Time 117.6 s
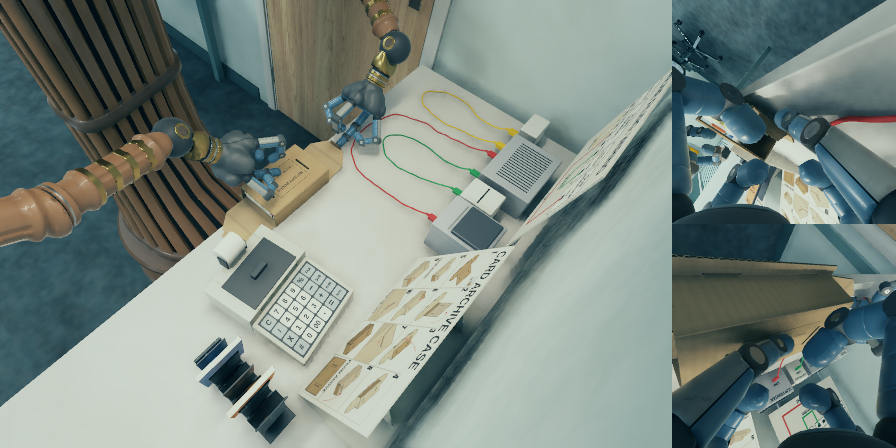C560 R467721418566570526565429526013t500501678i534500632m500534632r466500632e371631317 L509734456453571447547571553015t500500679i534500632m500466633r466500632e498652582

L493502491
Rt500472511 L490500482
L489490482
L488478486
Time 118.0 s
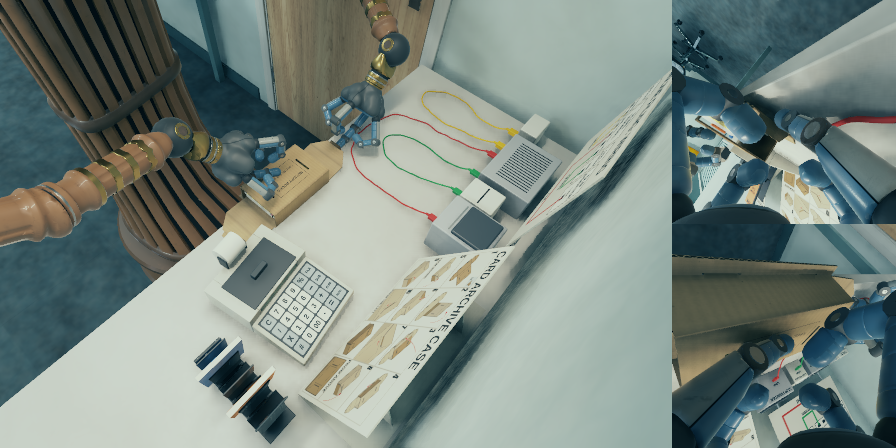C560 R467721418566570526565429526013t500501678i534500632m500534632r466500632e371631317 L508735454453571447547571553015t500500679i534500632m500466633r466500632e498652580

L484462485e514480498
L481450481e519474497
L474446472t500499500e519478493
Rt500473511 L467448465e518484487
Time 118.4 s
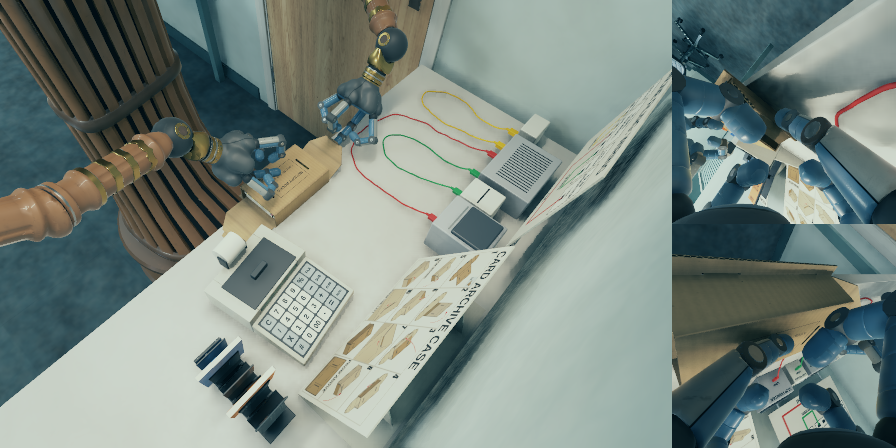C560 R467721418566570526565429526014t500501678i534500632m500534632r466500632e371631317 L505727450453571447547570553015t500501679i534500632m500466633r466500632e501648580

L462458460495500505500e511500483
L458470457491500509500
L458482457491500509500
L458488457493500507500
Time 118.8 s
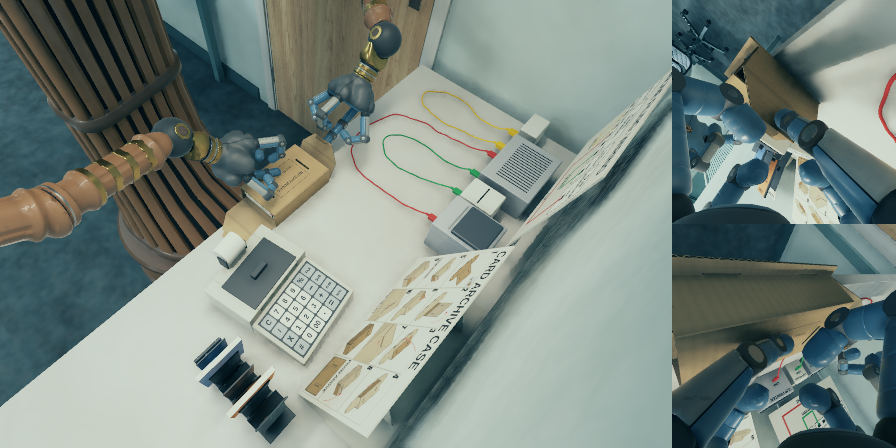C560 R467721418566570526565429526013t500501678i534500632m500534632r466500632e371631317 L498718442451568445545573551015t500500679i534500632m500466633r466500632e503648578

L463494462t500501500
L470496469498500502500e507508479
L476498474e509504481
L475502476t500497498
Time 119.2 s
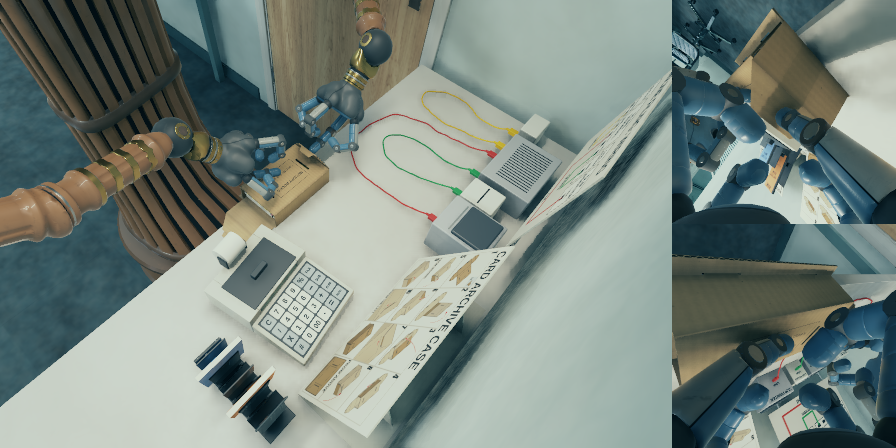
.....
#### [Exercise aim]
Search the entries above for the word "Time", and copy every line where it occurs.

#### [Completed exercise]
Time 117.6 s
Time 118.0 s
Time 118.4 s
Time 118.8 s
Time 119.2 s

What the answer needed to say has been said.